In mathematics, a modular equation is an algebraic equation satisfied by moduli, in the sense of moduli problem. That is, given a number of functions on a moduli space, a modular equation is an equation holding between them, or in other words an identity for moduli.
The most frequent use of the term modular equation is in relation to the moduli problems for elliptic curves. In that case the moduli space itself is of dimension one. That implies that any two rational functions F and G, in the function field of the modular curve, will satisfy a modular equation P(F,G) = 0 with P a non-zero polynomial of two variables over the complex numbers.

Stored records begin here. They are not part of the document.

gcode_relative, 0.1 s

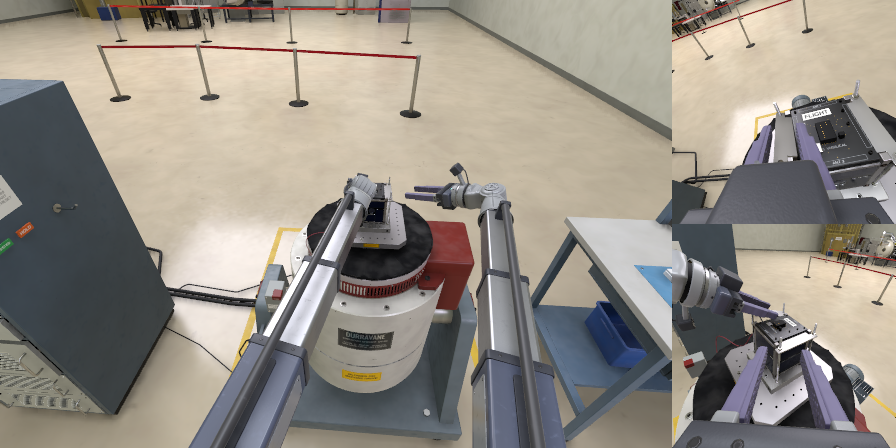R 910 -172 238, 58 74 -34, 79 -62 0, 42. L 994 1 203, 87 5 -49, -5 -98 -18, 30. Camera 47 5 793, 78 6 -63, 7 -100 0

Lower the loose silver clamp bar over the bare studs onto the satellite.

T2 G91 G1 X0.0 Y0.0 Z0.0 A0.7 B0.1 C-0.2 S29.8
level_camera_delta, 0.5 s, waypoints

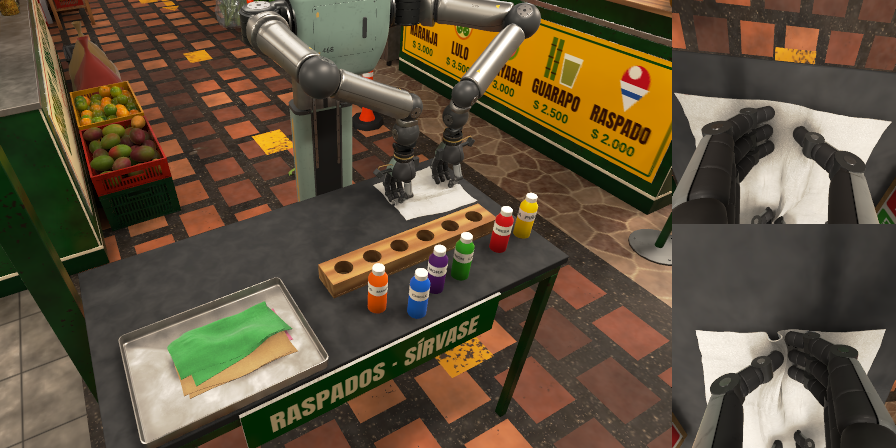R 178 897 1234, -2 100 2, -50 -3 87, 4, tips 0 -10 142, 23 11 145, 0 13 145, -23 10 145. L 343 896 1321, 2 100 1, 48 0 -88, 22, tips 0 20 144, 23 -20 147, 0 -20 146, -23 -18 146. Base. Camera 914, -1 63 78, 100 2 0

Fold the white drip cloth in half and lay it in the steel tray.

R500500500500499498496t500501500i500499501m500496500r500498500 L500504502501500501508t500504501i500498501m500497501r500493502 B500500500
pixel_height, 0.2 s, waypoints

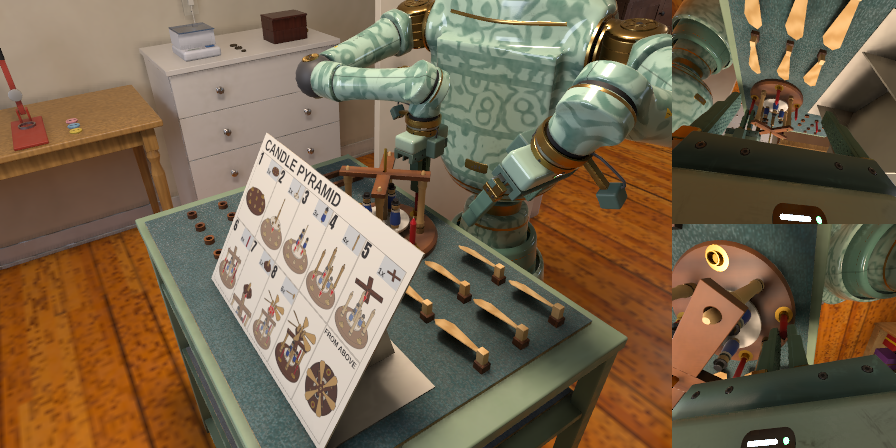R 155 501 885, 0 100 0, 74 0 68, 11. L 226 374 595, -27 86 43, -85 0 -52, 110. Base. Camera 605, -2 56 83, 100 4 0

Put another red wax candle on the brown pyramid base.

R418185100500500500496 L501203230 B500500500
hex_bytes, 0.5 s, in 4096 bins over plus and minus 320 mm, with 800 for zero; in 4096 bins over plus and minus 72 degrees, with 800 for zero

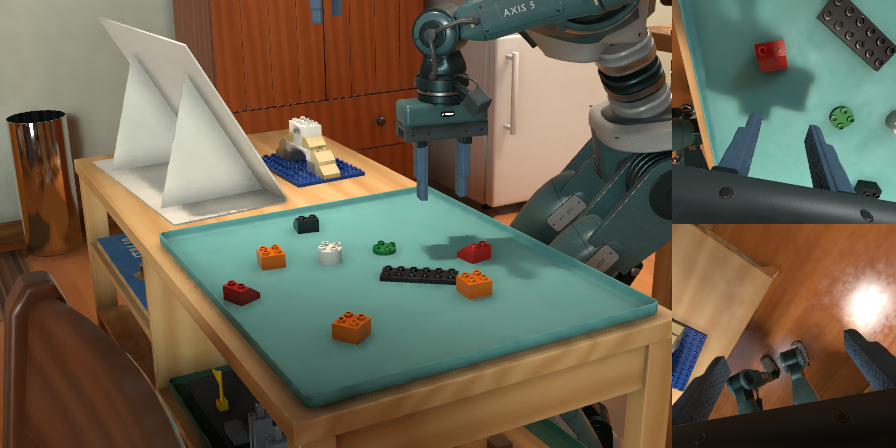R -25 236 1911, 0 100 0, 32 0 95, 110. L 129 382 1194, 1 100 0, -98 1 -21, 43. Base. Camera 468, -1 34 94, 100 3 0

For suitable non-degenerate choice of F and G, the equation P(X,Y) = 0 will actually define the modular curve.
This can be qualified by saying that P, in the worst case, will be of high degree and the plane curve it defines will have singular points; and the coefficients of P may be very large numbers. Further, the 'cusps' of the moduli problem, which are the points of the modular curve not corresponding to honest elliptic curves but degenerate cases, may be difficult to read off from knowledge of P.
In that sense a modular equation becomes the equation of a modular curve. Such equations first arose in the theory of multiplication of elliptic functions (geometrically, the n2-fold covering map from a 2-torus to itself given by the mapping x → n·x on the underlying group) expressed in terms of complex analysis.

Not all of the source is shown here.